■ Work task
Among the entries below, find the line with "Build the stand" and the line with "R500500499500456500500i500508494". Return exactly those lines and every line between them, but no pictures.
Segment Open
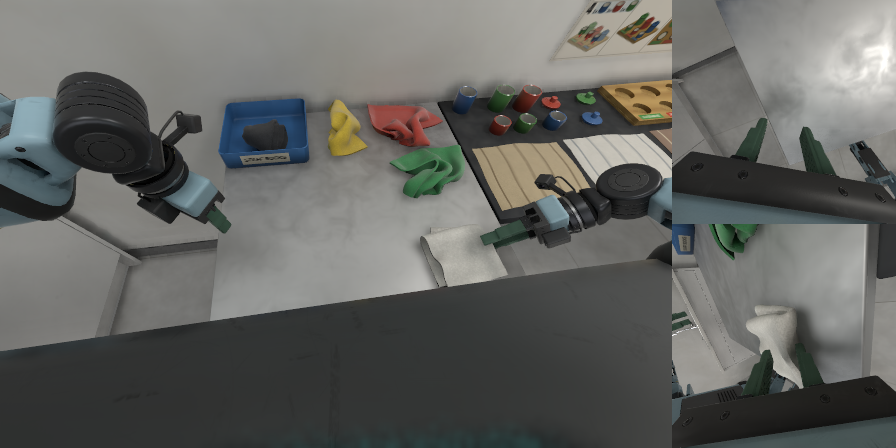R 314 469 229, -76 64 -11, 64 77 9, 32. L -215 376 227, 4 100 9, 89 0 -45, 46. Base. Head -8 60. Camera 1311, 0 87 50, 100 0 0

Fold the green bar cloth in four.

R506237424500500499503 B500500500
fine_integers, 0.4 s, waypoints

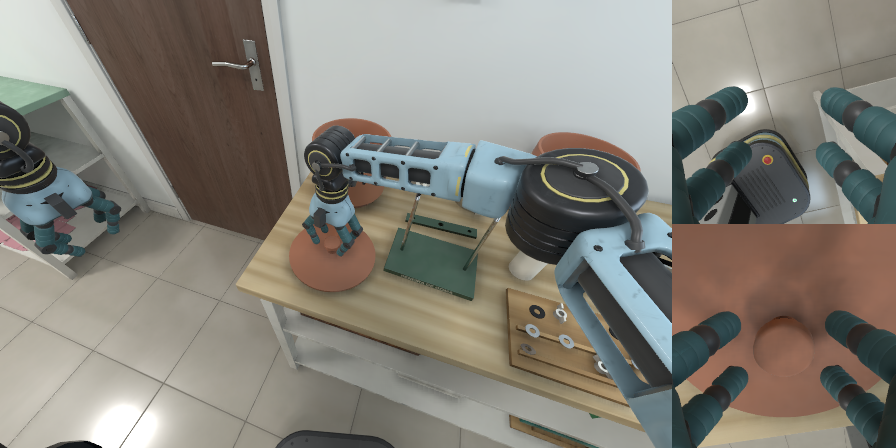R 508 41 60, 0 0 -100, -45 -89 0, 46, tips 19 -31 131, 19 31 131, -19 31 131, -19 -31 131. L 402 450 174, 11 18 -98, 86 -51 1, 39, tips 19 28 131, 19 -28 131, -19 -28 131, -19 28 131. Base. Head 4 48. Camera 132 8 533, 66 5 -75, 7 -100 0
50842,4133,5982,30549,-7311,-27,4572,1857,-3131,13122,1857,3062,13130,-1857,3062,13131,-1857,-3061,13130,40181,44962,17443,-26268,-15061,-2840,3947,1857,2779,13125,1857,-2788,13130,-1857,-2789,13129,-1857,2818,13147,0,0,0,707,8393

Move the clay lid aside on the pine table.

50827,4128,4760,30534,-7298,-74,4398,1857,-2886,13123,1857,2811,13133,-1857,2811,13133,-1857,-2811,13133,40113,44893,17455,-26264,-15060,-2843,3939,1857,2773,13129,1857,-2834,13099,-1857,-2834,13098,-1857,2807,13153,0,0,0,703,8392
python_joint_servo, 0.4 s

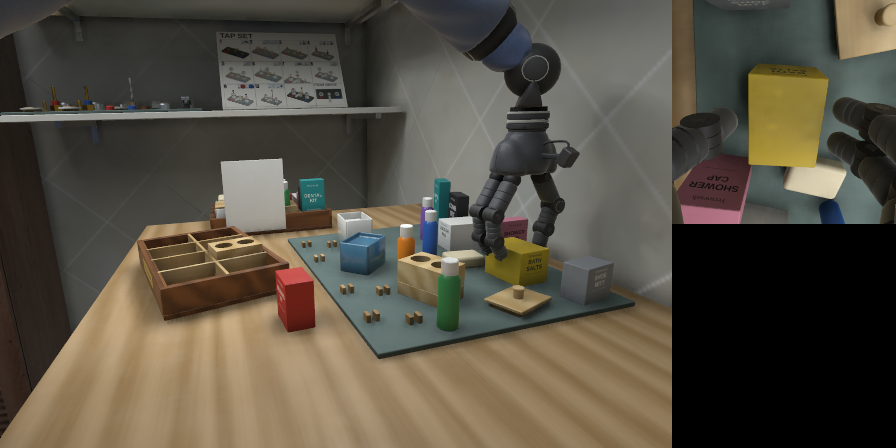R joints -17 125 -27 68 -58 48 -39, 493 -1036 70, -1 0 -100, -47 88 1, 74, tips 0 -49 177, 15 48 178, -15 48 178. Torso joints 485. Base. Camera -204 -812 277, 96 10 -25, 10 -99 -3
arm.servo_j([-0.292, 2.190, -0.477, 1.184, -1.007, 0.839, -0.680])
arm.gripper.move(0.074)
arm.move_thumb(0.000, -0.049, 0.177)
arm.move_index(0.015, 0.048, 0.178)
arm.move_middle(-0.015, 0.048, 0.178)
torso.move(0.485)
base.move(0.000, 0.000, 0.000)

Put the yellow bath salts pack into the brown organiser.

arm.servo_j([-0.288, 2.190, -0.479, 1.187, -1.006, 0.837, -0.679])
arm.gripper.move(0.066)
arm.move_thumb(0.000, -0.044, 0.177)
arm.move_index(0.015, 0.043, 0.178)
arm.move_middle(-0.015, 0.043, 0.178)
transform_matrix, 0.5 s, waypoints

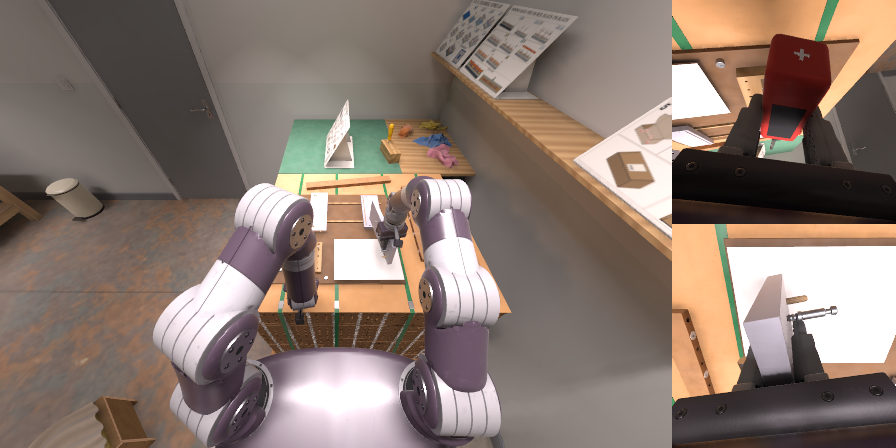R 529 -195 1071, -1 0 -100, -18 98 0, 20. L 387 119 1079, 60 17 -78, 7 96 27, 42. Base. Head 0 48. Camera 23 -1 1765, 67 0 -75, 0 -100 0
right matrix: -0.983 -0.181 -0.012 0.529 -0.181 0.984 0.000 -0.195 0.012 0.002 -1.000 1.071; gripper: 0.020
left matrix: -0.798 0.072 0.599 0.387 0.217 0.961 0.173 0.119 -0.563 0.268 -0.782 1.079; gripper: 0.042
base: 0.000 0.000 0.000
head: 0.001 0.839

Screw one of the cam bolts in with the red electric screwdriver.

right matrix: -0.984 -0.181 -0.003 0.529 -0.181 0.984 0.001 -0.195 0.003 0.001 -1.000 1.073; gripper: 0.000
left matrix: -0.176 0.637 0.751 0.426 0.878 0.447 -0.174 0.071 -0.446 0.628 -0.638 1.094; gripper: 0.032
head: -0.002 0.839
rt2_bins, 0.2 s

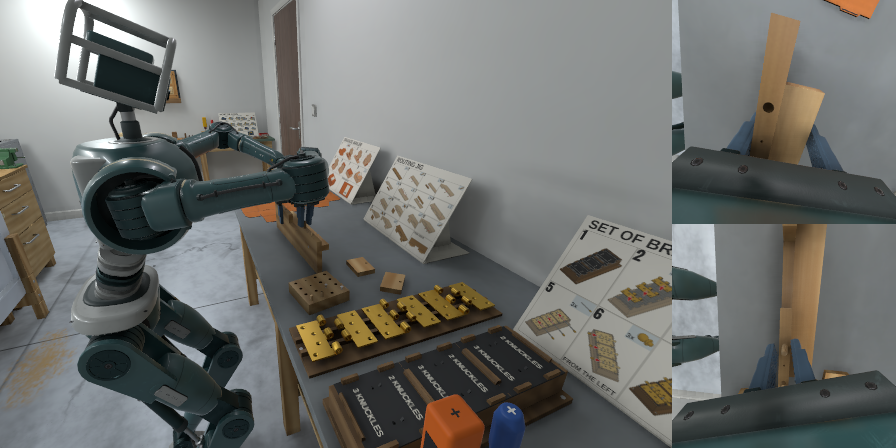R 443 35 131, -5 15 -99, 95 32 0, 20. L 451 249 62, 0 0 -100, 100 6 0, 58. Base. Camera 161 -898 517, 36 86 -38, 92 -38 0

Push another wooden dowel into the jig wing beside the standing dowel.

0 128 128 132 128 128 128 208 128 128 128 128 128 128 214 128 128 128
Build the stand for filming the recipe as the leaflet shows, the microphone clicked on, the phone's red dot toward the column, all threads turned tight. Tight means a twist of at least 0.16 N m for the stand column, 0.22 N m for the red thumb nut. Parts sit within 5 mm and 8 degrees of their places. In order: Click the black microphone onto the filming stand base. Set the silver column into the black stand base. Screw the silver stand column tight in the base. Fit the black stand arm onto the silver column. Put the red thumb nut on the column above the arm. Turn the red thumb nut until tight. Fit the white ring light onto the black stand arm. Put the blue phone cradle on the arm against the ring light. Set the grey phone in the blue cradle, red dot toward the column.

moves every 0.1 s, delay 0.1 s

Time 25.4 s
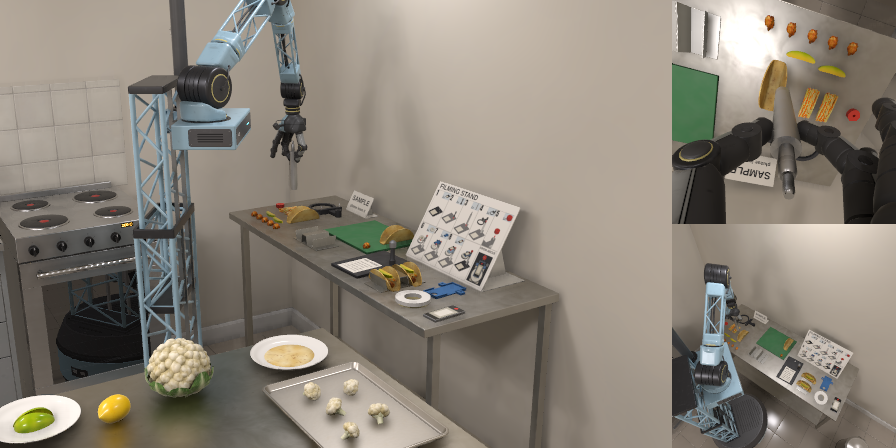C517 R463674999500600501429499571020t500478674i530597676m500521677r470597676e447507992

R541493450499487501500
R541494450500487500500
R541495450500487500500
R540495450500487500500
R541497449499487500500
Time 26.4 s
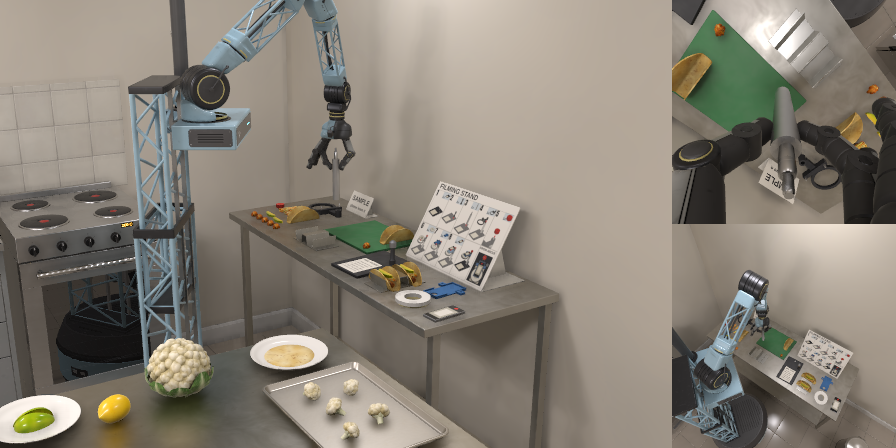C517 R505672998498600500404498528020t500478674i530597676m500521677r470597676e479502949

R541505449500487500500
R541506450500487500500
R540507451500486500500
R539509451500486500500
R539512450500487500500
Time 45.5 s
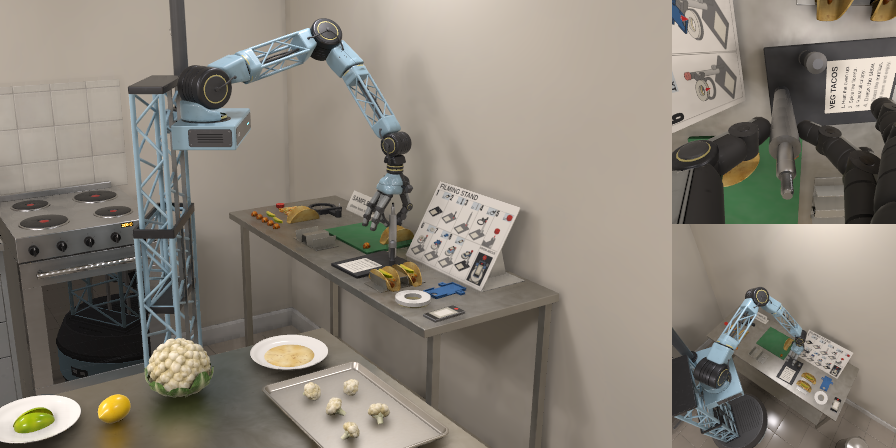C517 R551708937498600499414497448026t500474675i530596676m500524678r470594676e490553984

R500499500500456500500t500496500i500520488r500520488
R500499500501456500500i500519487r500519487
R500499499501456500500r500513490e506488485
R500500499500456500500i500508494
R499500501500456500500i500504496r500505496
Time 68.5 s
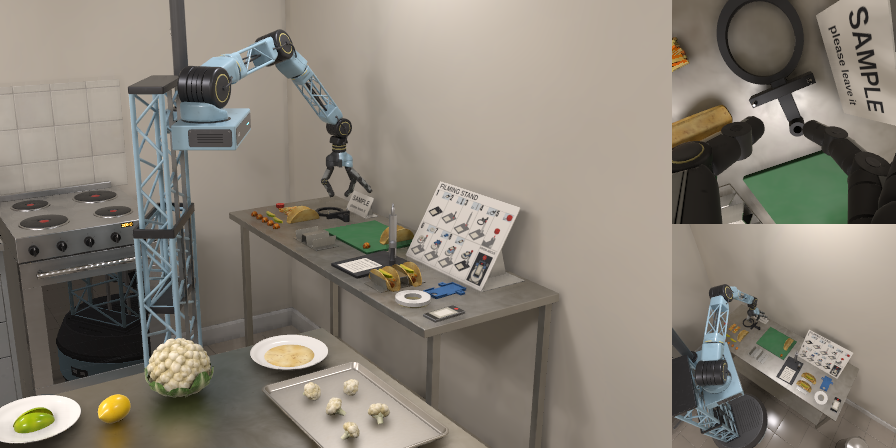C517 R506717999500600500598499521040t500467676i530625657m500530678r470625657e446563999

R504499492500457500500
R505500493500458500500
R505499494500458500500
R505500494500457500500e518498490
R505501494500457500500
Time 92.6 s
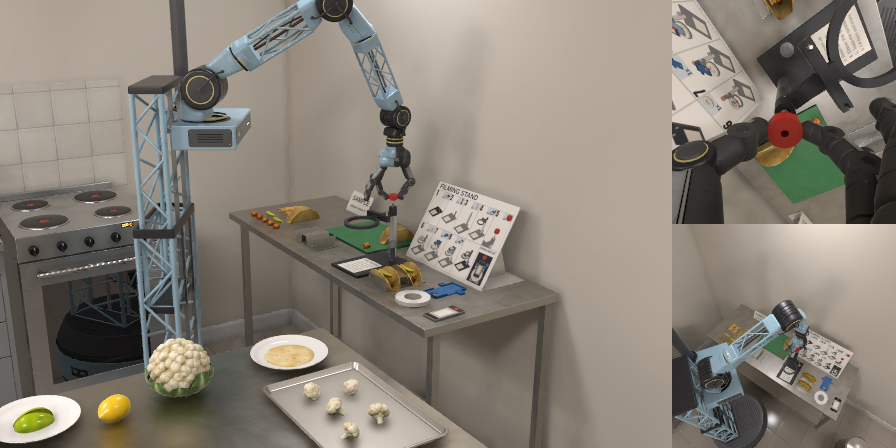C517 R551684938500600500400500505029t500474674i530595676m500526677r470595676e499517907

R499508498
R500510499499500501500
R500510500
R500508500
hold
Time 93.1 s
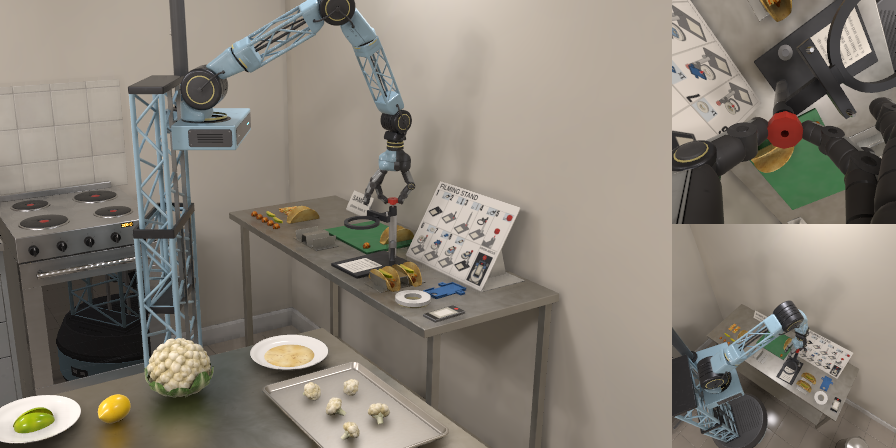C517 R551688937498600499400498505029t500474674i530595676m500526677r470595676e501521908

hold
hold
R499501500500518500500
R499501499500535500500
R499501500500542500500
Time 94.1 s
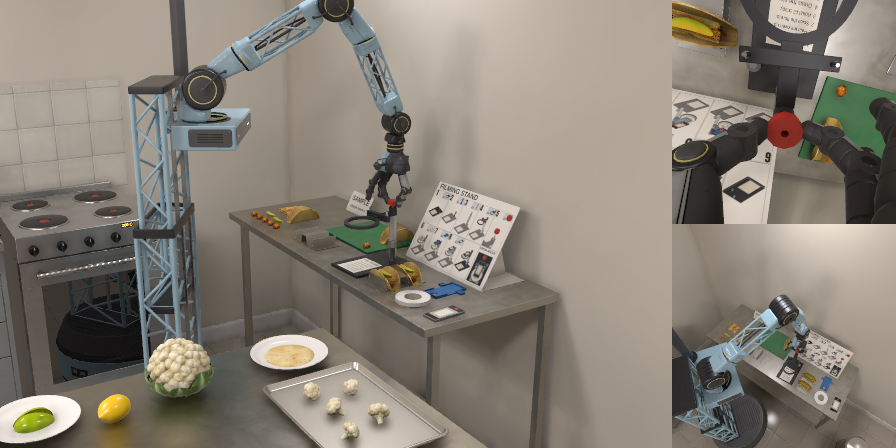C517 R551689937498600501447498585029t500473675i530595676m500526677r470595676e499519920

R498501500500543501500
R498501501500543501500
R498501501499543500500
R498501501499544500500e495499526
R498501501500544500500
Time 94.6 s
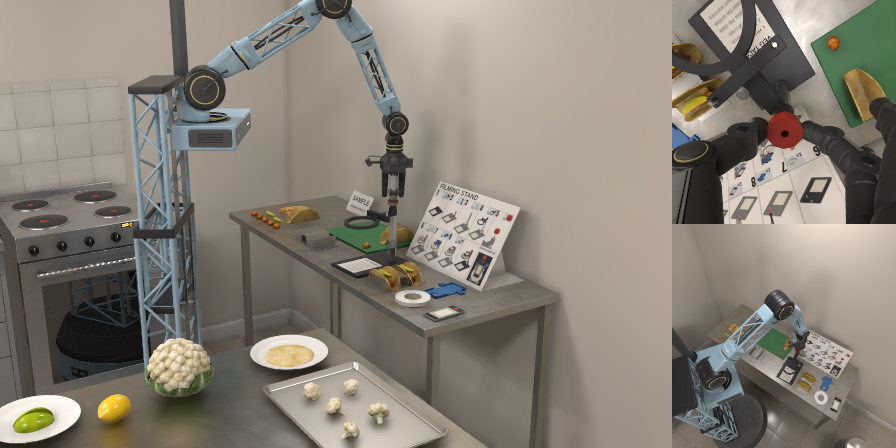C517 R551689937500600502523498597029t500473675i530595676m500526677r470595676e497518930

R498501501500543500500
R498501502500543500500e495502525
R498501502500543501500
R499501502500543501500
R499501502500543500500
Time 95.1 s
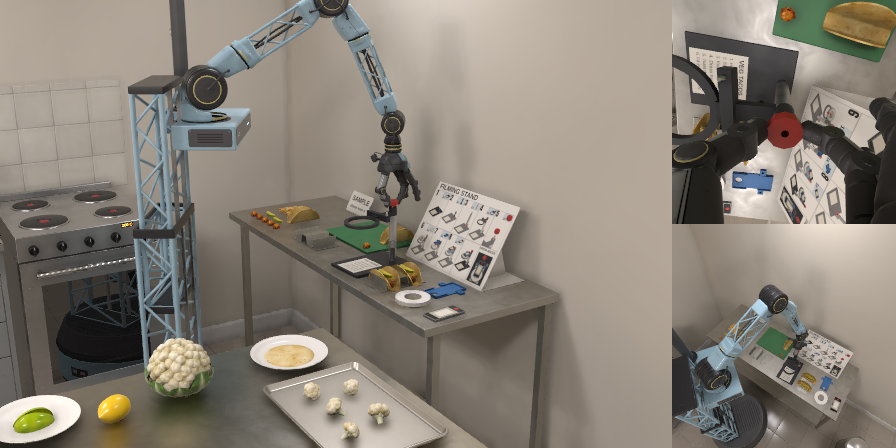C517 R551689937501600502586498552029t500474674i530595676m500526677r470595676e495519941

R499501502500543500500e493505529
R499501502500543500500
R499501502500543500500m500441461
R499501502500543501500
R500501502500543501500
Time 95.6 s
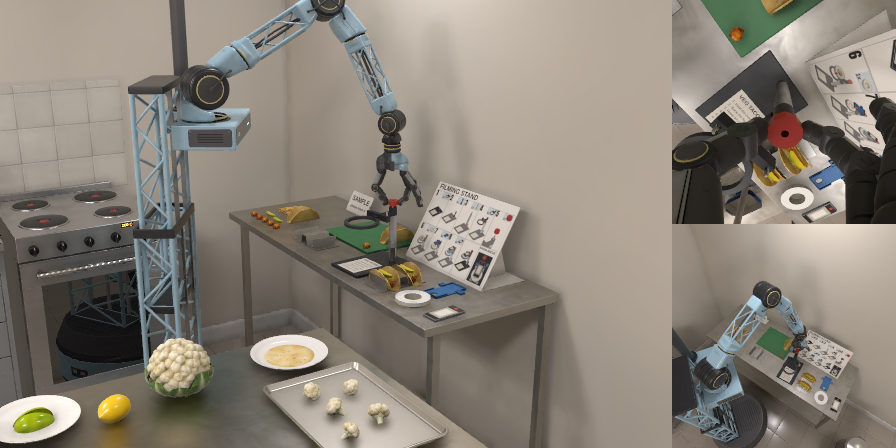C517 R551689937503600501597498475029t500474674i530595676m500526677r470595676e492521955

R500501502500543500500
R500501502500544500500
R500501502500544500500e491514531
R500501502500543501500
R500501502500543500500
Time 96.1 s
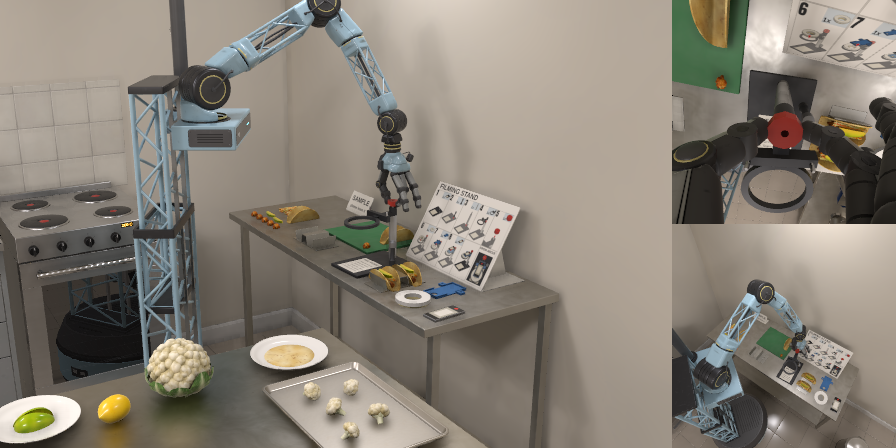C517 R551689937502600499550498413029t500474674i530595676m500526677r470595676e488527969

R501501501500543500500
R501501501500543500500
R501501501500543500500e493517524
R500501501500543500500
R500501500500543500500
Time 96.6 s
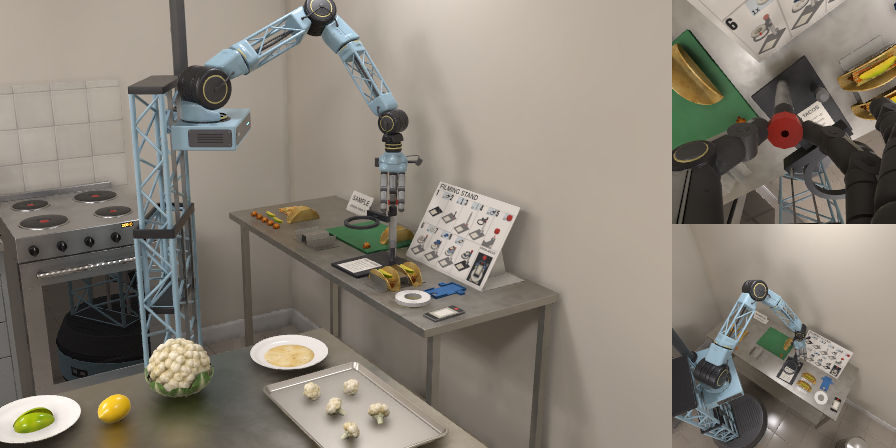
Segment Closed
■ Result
Build the stand for filming the recipe as the leaflet shows, the microphone clicked on, the phone's red dot toward the column, all threads turned tight. Tight means a twist of at least 0.16 N m for the stand column, 0.22 N m for the red thumb nut. Parts sit within 5 mm and 8 degrees of their places. In order: Click the black microphone onto the filming stand base. Set the silver column into the black stand base. Screw the silver stand column tight in the base. Fit the black stand arm onto the silver column. Put the red thumb nut on the column above the arm. Turn the red thumb nut until tight. Fit the white ring light onto the black stand arm. Put the blue phone cradle on the arm against the ring light. Set the grey phone in the blue cradle, red dot toward the column.

moves every 0.1 s, delay 0.1 s

Time 25.4 s
C517 R463674999500600501429499571020t500478674i530597676m500521677r470597676e447507992

R541493450499487501500
R541494450500487500500
R541495450500487500500
R540495450500487500500
R541497449499487500500
Time 26.4 s
C517 R505672998498600500404498528020t500478674i530597676m500521677r470597676e479502949

R541505449500487500500
R541506450500487500500
R540507451500486500500
R539509451500486500500
R539512450500487500500
Time 45.5 s
C517 R551708937498600499414497448026t500474675i530596676m500524678r470594676e490553984

R500499500500456500500t500496500i500520488r500520488
R500499500501456500500i500519487r500519487
R500499499501456500500r500513490e506488485
R500500499500456500500i500508494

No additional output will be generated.